On August 11 the heat wave reached its height, with an official high temperature of 94° (although much hotter on the street) and high humidity. The New York Times wrote, “The days of death continue. The sun is still unwearied of scourging.” That day the heat contributed to as many as250 deaths in Manhattan, with another 100 in Brooklyn, and almost 300 people were admitted to hospitals. New Yorkers seemed to go mad, killing each other and themselves. Because the city did not lift its ban on sleeping in parks, people took refuge on their tenement roofs or down on the piers, and inevitably some fell to their deaths or drowned.
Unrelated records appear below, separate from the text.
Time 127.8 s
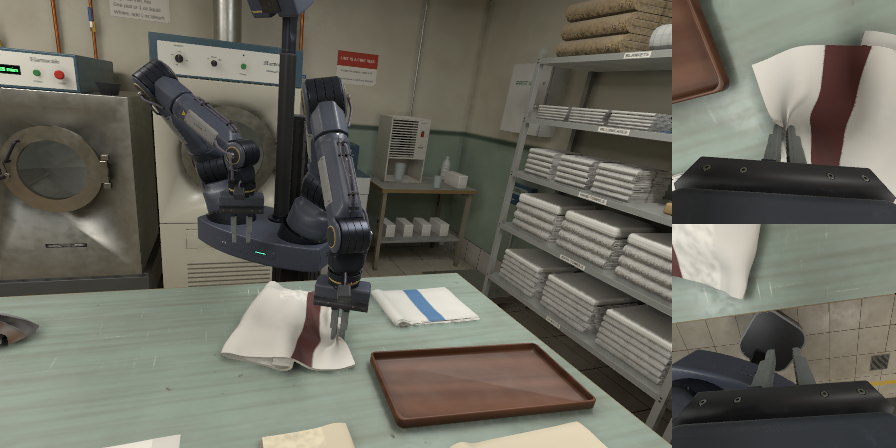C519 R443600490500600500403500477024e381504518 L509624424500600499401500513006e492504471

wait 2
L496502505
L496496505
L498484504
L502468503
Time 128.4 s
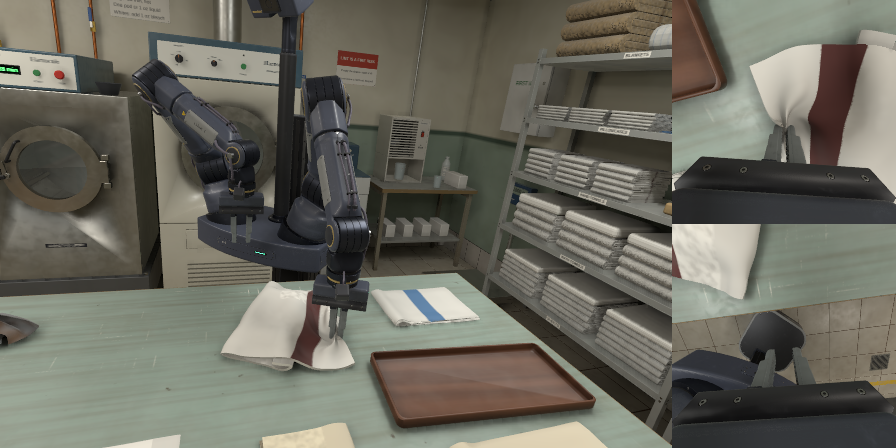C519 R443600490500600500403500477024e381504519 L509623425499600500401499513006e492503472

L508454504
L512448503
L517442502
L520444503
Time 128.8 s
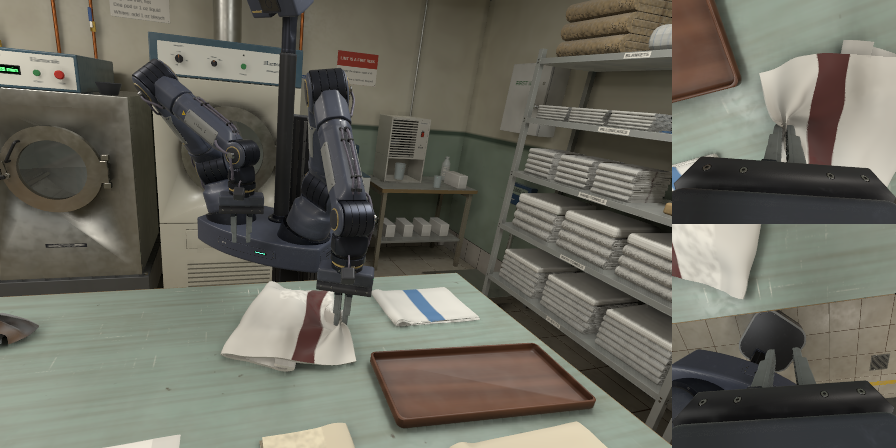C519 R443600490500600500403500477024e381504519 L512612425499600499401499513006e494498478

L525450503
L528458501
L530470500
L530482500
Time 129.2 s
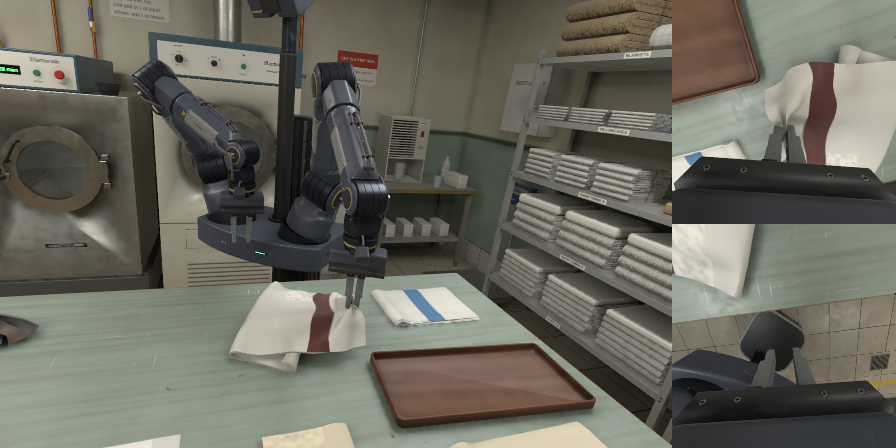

Every salivating dog on the street was labeled “mad” and was gunned down by a police officer. The SPCA reported that 500 horses had died in the previous five days due to heat. Residents of 96th Street complained that sixteen horses belonging to the Second Avenue Railroad Company had died and were still lying in the street, while in a short walk one reporter counted more than a dozen dead horses. In his Autobiography (1913), Roosevelt would later recount the story of a shopkeeper who complained of a dead horse that had lain in front of his business for several days. When the city finally sent a giant cart containing eleven other dead horses to take the carcass away, the cart broke down. The man, Roosevelt remembered, sent “a final pathetic letter in which he requested us to remove either the horses or his shop, he didn’t care which.” The heat wave finally broke on August 14: the high temperature was only 80°, and the nighttime temperature fell to 70° for the first time in ten days. With the official response limited to the initiative of individuals like Roosevelt, and some private charities already giving away free ice, it is not surprising that the city only opened “ice stations” for the poor beginning in 1919. Still, the heat wave may have contributed to the debate over tenement conditions among the poor and to the subsequent passage of the Tenement House Law of 1901 that mandated better ventilation for urban housing.
Portent of the Future?
Today, heat remains the country’s biggest natural disaster killer, claiming on average more lives than earthquakes, floods, tornadoes, and hurricanes combined. Recent heat waves around the world reinforce heat’s ability to kill: 1,700 were killed in the 1980 U.S. heat wave; more than 700 people died in Chicago in 1995; and the European heat wave of 2003 contributed to an estimated 52,000 deaths, 15,000 in France alone. Most scientists agree that the number of extreme heat waves will increase, and the World Meteorological Organization estimates that the number of heat-related fatalities could double in less than twenty years. Yet people died in 2003 and 1995 for the same reasons they died in 1896: heat sources in the city, particulate matter in the air, and the very architecture of cities; employers who took no precautions for their workers, who literally worked themselves to death; no access to air conditioning or cool water; and nothing done to aid the most vulnerable, the very young and the very old. Thus the 1896 New York heat wave can still give us clues as to how cities should and shouldn’t respond to future heat waves, so lives can be saved.